House Democrats have also moved to restart a state program for distributing money to school districts for facilities projects — advancing a bill that would allow districts to apply for grants covering 75% of the cost of repair projects, with awards capped at $5 million. The program, which could get a vote as soon as next week, hasn’t been funded since 2016.
“We know it’s a first step,” Fiedler said, noting that schools’ capital needs likely total in the billions of dollars.
In Philadelphia, where the district’s capital needs have been estimated at $5 billion, Superintendent Tony B. Watlington Sr. said the district was undertaking 27 projects this summer, including increasing the number of air-conditioners and improving HVAC systems.
“It’s no secret that asbestos continues to be a problem in one of the nation’s oldest cities,” Watlington said, adding that the district was working to identify swing spaces for students at Frankford High School, which switched 900 students to virtual learning in April due to damaged asbestos and is expected to remain closed all next school year.

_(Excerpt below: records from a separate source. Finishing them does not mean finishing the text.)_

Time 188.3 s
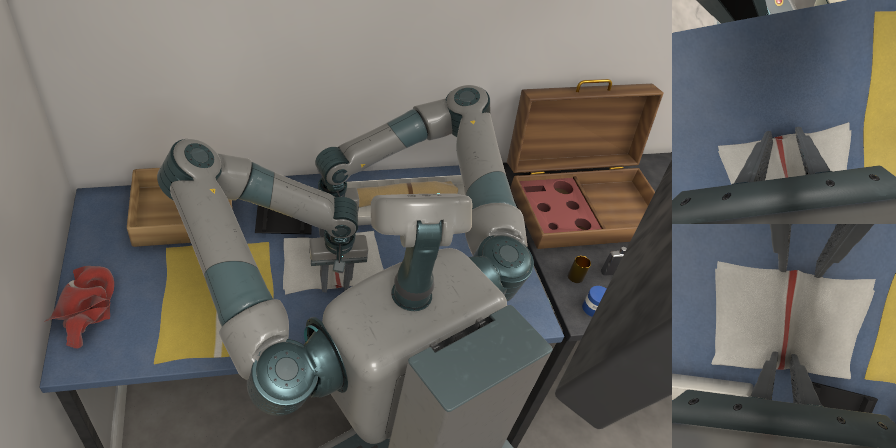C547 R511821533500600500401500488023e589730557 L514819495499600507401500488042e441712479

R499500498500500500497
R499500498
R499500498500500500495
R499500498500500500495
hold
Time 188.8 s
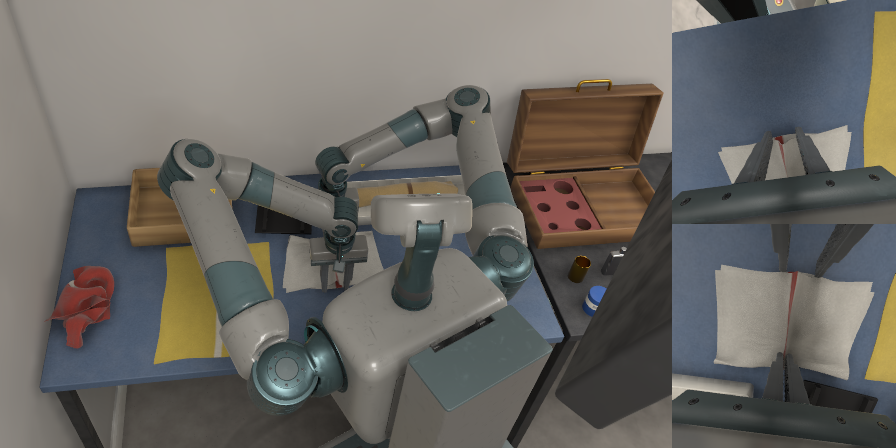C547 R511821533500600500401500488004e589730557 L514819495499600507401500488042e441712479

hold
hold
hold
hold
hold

The Frankford experience taught the district “we must have shovel-ready swing spaces ready to go,” Watlington said. He said the district was preparing a strategic plan that would identify “what should our 21st-century school facilities look like in Philadelphia.”
Jerry Jordan, president of the Philadelphia Federation of Teachers, said the conditions in Philadelphia wouldn’t be tolerated in whiter, wealthier school districts. A Commonwealth Court ruling in February found Pennsylvania’s school funding system unconstitutional, in part for depriving children in lower-wealth districts compared to more affluent peers.
“We are failing one of our most basic fundamental obligations as a society: keeping our students safe at school,” Jordan said. “We have to prove the worth of our children, and it’s outrageous.”
The disparities aren’t lost on students, said William Sax, a social studies teacher at South Philadelphia High School, who said he’s taught in classrooms where the heat doesn’t come on until noon. Students have taken the standardized Keystone Exams in the cold, wearing coats, he said.
“When you go into a facility that looks like something, you want to learn something,” Sax said. “When you go into a building that doesn’t look like anything, you know what people are saying about you.”